Kitabın 214. ve 215. sayfalarından tanıtım amaçlı alıntı yapılmıştır.
6. "BEN" MERKEZCİ AİLE ÜYELERİ
Her anlaşmazlık yeni bir uzlaşmanın ve sinerjinin habercisidir. Benliklerin öne çıkması, anlaşmazlığı potansiyel bir uzlaşma kaynağı olmaktan çıkarır, sinerjiyi ve bereketi yok eder.
Okurlarımız bilir, hemen her kitabımızda " ben "merkezci kişiliklere değinmeye çalışırız. Konu aile şirketi olunca bu kişilikleri göz ardı etmemiz mümkün değil. Zira aile şirketlerinde "ben"merkezci profillerin zararları büyük olabiliyor.
"Ben" Merkezci Kişilikler Kimlerdir?
Öncelikle temel bir kişilik yatkınlığı olarak benmerkezci eğilimden ne anlamamız gerektiğine bakalım:
Bilindiği üzere her insanın kendisine has kişilik özellikleri vardır. Bir insanı, o insan yapan kendisine has ve diğerlerinden farklı kılan Özelliklerin tamamı o bireyin kişilik özelliklerini oluşturur. Bu temel kişilik yatkınlıkları, ham potansiyel olarak doğuştan gelir. Yaşamın ilk yıllarındaki aile içi etkileşim yoluyla yerleşir, şekillenir. Böylece doğuştan getirilen kişilik özellikleri, potansiyeli yaşam deneyimleriyle performansa, yeni davranışlara dönüşür.
Temel kişilik yatkınlıklarından birisi de bireyin kendisini olması gerekenden daha fazla önemsemesi, sevmesi, hemen her olayın merkezine yerleştirmesidir. İşte bu duruma benmerkezci kişilik eğilimi (ego centric) diyoruz. Bazen kişiliğin temel boyutlarının yerleştiği hayatın ilk 7-8 yılında çocuklar, tipik benmerkezci duruşu sergilerler. Yani ailede her şeyin kendilerine endekslenmesini, kendilerinin merkez alınmasını ister ve beklerler. Ailenin genel gündemi, başkalarının istekleri, beklentileri önemli değildir. Asıl olan çocuğun merkezde yer alan istekleridir. Çocuk, tüm ailenin kendi isteklerine göre hareket etmesini bekler. Diğer bir ifadeyle çocuk kendi " ben "liğini merkez, çevredeki diğer benlikleri de birer uydu gibi görür. Araştırmaların tespit ettiği ilginç bir veri şudur: Benmerkezci kişilik tipine sahip bireyler, genellikle ortalama insana göre daha zeki, disiplinli ve sistematik kişilerdir.

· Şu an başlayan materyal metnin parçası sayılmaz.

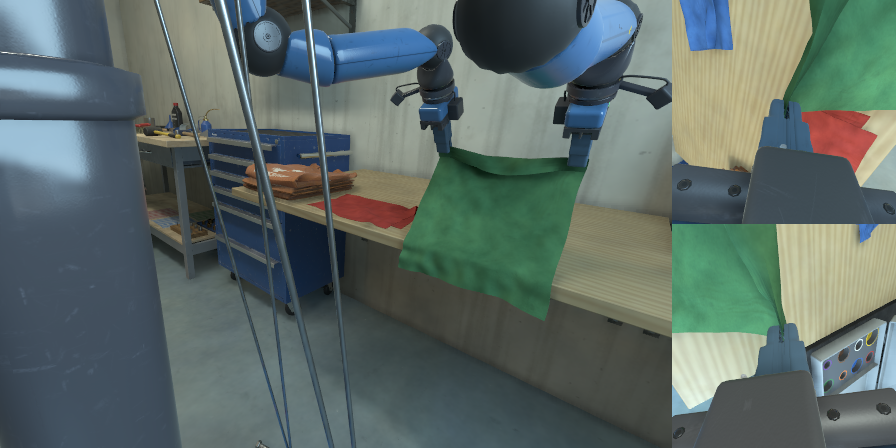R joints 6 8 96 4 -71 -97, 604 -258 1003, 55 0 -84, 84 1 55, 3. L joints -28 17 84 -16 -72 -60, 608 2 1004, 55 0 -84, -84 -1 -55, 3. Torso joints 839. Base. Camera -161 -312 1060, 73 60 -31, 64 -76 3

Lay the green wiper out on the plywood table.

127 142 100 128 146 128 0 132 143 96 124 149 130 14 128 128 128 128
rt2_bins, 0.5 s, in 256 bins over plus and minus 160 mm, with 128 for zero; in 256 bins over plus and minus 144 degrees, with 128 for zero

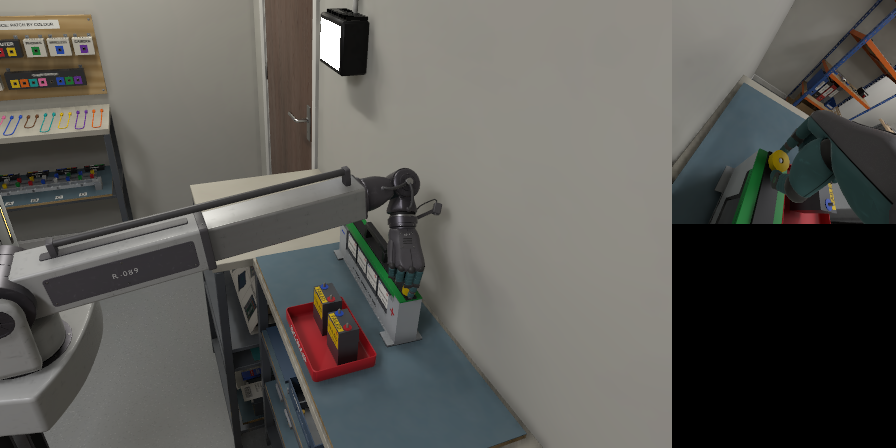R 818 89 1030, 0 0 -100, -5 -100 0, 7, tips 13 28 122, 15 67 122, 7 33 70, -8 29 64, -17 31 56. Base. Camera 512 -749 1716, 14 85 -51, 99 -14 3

Çocukluk dönemindeki bu benmerkezci eğilim, ergenlik yıllarıyla birlikte kaybolur. Çocuk sosyal öğrenme yoluyla, hayatı diğer insanlarla paylaşması gerektiğini gördükçe ve yaşadıkça kendi benliğinin sınırsız isteklerini ve yaptırımlarını terk etmeye başlar. Kendi istekleri kadar başkalarının isteklerini de önemser ve kendince bir denge geliştirir. Bir benzetme yapmak gerekirse sadece kendi isteklerine odaklanan çocuk, zamanla bir ucunda tamamen kendi istekleri, diğer ucunda tamamen başkalarının isteklerinin yer aldığı bir çubuk üzerinde kendisine has davranış dengesini sağlar.
"Ben" Merkezci Aile Üyeleri
Maalesef çocukluk döneminden sonra kaybolması gereken benmerkezci düşünce, tutum ve davranış sarmalı, bazı insanlarda hayat boyunca devam eder. Hatta gelişerek devam eder. Aile içinde benmerkezci duruşunu sürdüren yetişkinler az değildir. Bazılarında biraz daha gizli seyretse de kimi insanlarda açıkça bellidir.
Bu bireylerin düşünce dünyalarının tipik özelliğiyle kendilerine yönelmiş olmalarıdır. Çok basite indirgersek, düşünce dünyalarında kendilerini o kadar büyütürler, kendilerine o kadar yoğunla-şırlar ki başkalarına ve başka şeylere yer ve zaman kalmaz. Nasıl para kazanacak, nasıl diğerlerini geçecek, nasıl ünlü olacak, nasıl daha tepeye çıkacak ve benzeri düşünceler onu adeta kendi denizinin dışına çıkaramaz. Başka insanların denizleriyle buluşamaz. Kendinde takılır, kendini aşamaz, kalır.
Benmerkezci aile bireyinin yaşamına yön veren temel tutumları da kendisine dönüktür. Herhangi bir olgu, olay ve kişiye yönelik tutumlarının odağında kişinin kendi şahsi beklenti ve çıkarları başrol oynar.